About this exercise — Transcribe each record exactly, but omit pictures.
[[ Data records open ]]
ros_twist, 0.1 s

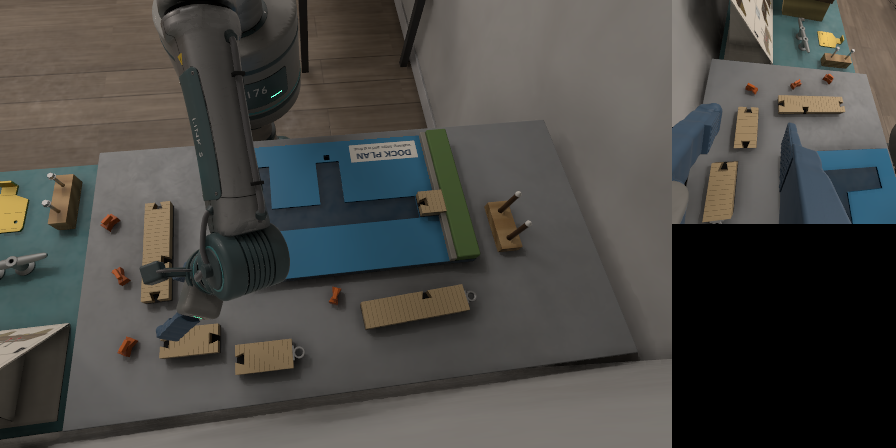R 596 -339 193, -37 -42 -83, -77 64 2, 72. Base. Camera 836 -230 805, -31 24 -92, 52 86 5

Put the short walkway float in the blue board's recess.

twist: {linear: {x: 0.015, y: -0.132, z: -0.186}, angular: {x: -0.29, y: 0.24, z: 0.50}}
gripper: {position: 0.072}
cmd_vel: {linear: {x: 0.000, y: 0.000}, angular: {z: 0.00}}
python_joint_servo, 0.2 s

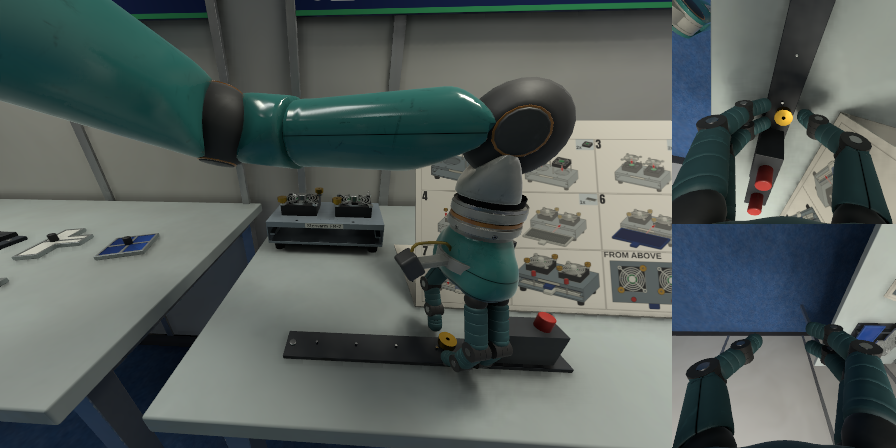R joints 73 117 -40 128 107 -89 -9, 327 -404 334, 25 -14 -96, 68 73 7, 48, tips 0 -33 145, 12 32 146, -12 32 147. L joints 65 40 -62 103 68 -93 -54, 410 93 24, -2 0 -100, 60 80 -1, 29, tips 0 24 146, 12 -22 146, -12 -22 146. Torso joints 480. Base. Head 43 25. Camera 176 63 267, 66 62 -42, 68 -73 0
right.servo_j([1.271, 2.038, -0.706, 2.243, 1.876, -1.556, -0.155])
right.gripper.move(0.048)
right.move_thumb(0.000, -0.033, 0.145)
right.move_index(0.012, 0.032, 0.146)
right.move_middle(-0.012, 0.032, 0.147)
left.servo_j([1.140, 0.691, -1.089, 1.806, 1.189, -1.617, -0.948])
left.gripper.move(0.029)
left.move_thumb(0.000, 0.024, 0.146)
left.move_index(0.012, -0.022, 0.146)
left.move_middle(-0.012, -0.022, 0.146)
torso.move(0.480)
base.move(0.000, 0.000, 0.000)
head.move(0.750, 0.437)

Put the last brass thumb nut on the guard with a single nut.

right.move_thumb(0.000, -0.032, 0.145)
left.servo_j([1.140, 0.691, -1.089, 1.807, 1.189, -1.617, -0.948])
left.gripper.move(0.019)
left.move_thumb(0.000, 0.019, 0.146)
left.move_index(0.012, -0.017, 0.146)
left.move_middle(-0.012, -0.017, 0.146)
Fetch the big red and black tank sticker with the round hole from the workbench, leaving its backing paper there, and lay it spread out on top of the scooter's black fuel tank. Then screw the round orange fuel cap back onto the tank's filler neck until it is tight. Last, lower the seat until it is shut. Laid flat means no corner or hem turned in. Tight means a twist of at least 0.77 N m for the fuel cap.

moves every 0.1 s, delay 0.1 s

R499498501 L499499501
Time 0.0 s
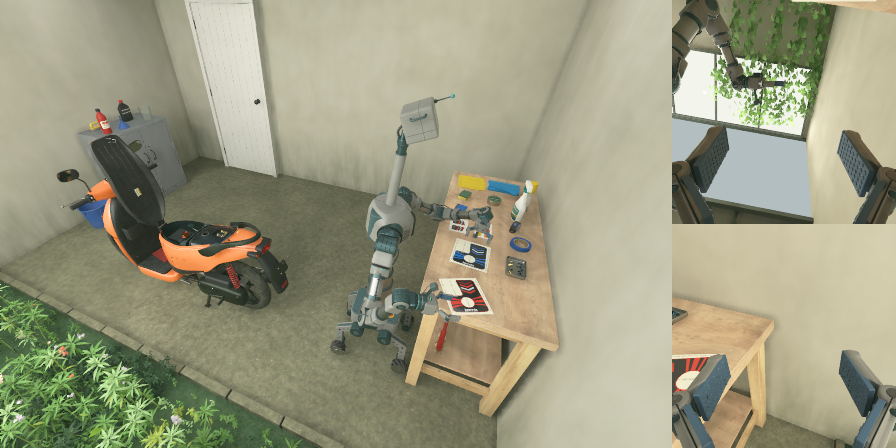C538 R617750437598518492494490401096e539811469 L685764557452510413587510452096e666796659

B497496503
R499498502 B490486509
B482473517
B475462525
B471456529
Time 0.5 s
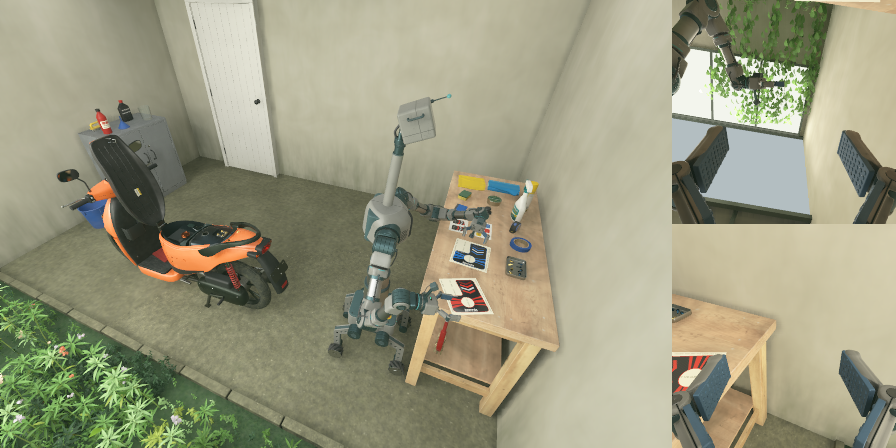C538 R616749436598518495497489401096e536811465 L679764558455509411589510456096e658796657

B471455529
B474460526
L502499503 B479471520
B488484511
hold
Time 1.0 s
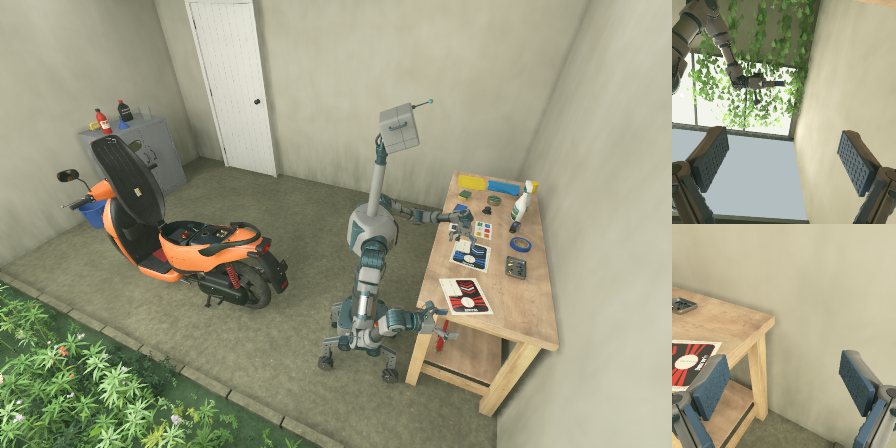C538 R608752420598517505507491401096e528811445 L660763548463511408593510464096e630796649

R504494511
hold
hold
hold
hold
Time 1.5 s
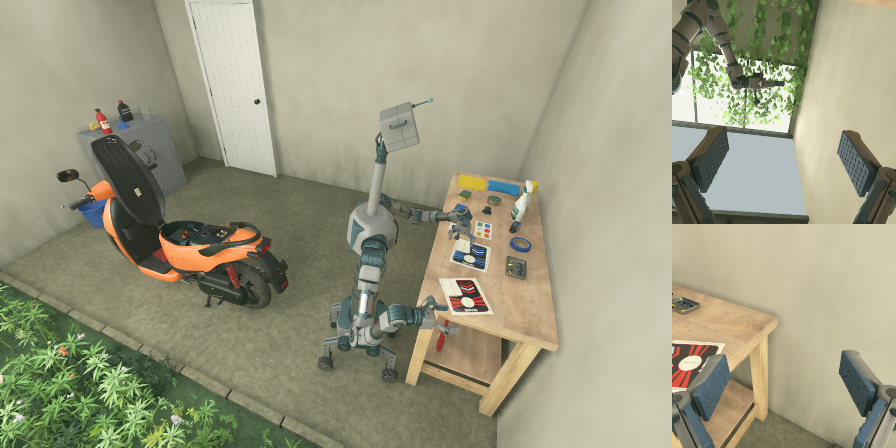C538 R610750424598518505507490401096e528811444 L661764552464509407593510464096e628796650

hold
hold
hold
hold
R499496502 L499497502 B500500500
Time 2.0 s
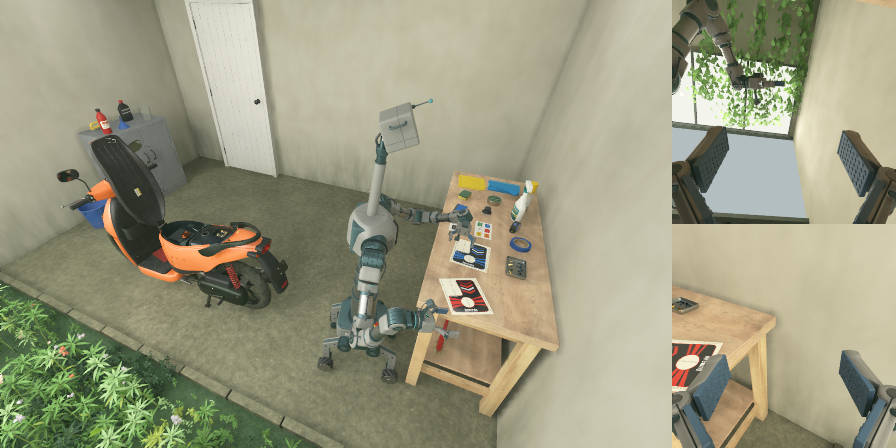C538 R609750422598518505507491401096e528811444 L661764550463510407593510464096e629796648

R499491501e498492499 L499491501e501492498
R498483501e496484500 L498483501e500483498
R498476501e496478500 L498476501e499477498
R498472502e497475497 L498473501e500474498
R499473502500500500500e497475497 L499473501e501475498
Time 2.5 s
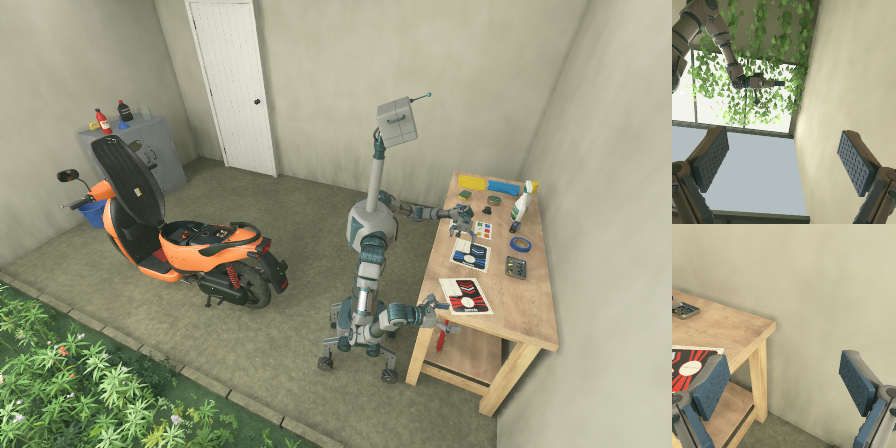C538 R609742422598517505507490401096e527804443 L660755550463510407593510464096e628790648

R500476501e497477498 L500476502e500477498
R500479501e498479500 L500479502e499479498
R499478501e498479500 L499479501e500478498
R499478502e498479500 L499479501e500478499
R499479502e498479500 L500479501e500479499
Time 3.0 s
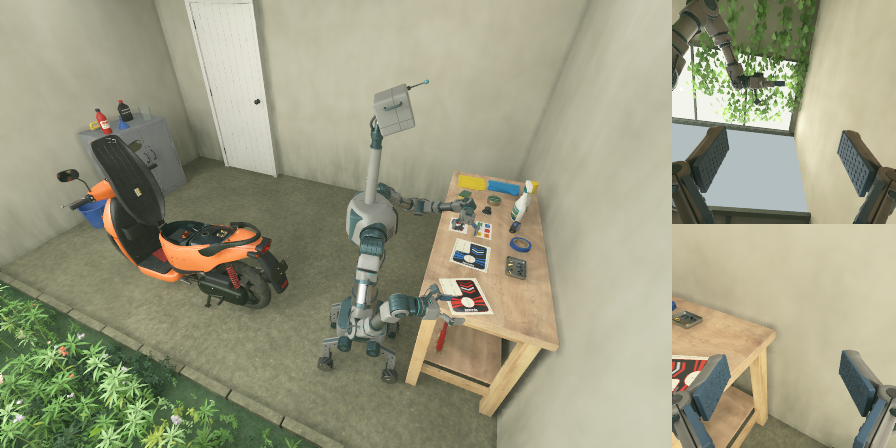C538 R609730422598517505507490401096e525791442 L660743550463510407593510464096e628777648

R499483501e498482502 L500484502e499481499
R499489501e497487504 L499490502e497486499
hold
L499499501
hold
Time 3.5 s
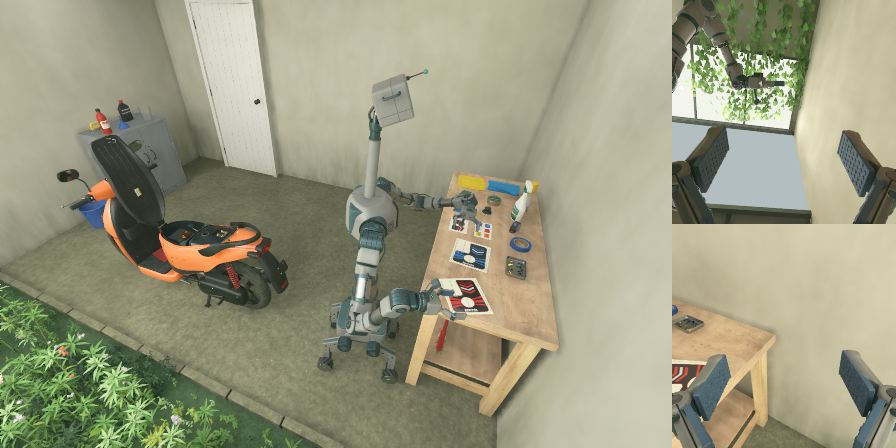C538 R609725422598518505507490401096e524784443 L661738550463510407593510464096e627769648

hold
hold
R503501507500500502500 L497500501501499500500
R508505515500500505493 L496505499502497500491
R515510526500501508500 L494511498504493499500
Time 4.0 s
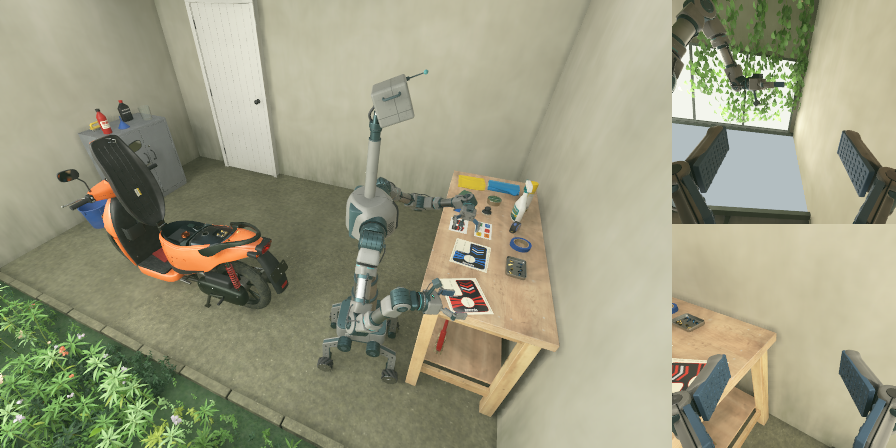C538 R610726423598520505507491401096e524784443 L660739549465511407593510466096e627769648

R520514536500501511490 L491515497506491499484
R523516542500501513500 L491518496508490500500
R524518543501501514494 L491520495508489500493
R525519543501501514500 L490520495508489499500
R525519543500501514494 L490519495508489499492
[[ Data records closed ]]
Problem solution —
ros_twist, 0.1 s

R 596 -339 193, -37 -42 -83, -77 64 2, 72. Base. Camera 836 -230 805, -31 24 -92, 52 86 5

Put the short walkway float in the blue board's recess.

twist: {linear: {x: 0.015, y: -0.132, z: -0.186}, angular: {x: -0.29, y: 0.24, z: 0.50}}
gripper: {position: 0.072}
cmd_vel: {linear: {x: 0.000, y: 0.000}, angular: {z: 0.00}}
python_joint_servo, 0.2 s

R joints 73 117 -40 128 107 -89 -9, 327 -404 334, 25 -14 -96, 68 73 7, 48, tips 0 -33 145, 12 32 146, -12 32 147. L joints 65 40 -62 103 68 -93 -54, 410 93 24, -2 0 -100, 60 80 -1, 29, tips 0 24 146, 12 -22 146, -12 -22 146. Torso joints 480. Base. Head 43 25. Camera 176 63 267, 66 62 -42, 68 -73 0
right.servo_j([1.271, 2.038, -0.706, 2.243, 1.876, -1.556, -0.155])
right.gripper.move(0.048)
right.move_thumb(0.000, -0.033, 0.145)
right.move_index(0.012, 0.032, 0.146)
right.move_middle(-0.012, 0.032, 0.147)
left.servo_j([1.140, 0.691, -1.089, 1.806, 1.189, -1.617, -0.948])
left.gripper.move(0.029)
left.move_thumb(0.000, 0.024, 0.146)
left.move_index(0.012, -0.022, 0.146)
left.move_middle(-0.012, -0.022, 0.146)
torso.move(0.480)
base.move(0.000, 0.000, 0.000)
head.move(0.750, 0.437)

Put the last brass thumb nut on the guard with a single nut.

right.move_thumb(0.000, -0.032, 0.145)
left.servo_j([1.140, 0.691, -1.089, 1.807, 1.189, -1.617, -0.948])
left.gripper.move(0.019)
left.move_thumb(0.000, 0.019, 0.146)
left.move_index(0.012, -0.017, 0.146)
left.move_middle(-0.012, -0.017, 0.146)
Fetch the big red and black tank sticker with the round hole from the workbench, leaving its backing paper there, and lay it spread out on top of the scooter's black fuel tank. Then screw the round orange fuel cap back onto the tank's filler neck until it is tight. Last, lower the seat until it is shut. Laid flat means no corner or hem turned in. Tight means a twist of at least 0.77 N m for the fuel cap.

moves every 0.1 s, delay 0.1 s

R499498501 L499499501
Time 0.0 s
C538 R617750437598518492494490401096e539811469 L685764557452510413587510452096e666796659

B497496503
R499498502 B490486509
B482473517
B475462525
B471456529
Time 0.5 s
C538 R616749436598518495497489401096e536811465 L679764558455509411589510456096e658796657

B471455529
B474460526
L502499503 B479471520
B488484511
hold
Time 1.0 s
C538 R608752420598517505507491401096e528811445 L660763548463511408593510464096e630796649

R504494511
hold
hold
hold
hold
Time 1.5 s
C538 R610750424598518505507490401096e528811444 L661764552464509407593510464096e628796650

hold
hold
hold
hold
R499496502 L499497502 B500500500
Time 2.0 s
C538 R609750422598518505507491401096e528811444 L661764550463510407593510464096e629796648

R499491501e498492499 L499491501e501492498
R498483501e496484500 L498483501e500483498
R498476501e496478500 L498476501e499477498
R498472502e497475497 L498473501e500474498
R499473502500500500500e497475497 L499473501e501475498
Time 2.5 s
C538 R609742422598517505507490401096e527804443 L660755550463510407593510464096e628790648

R500476501e497477498 L500476502e500477498
R500479501e498479500 L500479502e499479498
R499478501e498479500 L499479501e500478498
R499478502e498479500 L499479501e500478499
R499479502e498479500 L500479501e500479499
Time 3.0 s
C538 R609730422598517505507490401096e525791442 L660743550463510407593510464096e628777648

R499483501e498482502 L500484502e499481499
R499489501e497487504 L499490502e497486499
hold
L499499501
hold
Time 3.5 s
C538 R609725422598518505507490401096e524784443 L661738550463510407593510464096e627769648

hold
hold
R503501507500500502500 L497500501501499500500
R508505515500500505493 L496505499502497500491
R515510526500501508500 L494511498504493499500
Time 4.0 s
C538 R610726423598520505507491401096e524784443 L660739549465511407593510466096e627769648

R520514536500501511490 L491515497506491499484
R523516542500501513500 L491518496508490500500
R524518543501501514494 L491520495508489500493
R525519543501501514500 L490520495508489499500
R525519543500501514494 L490519495508489499492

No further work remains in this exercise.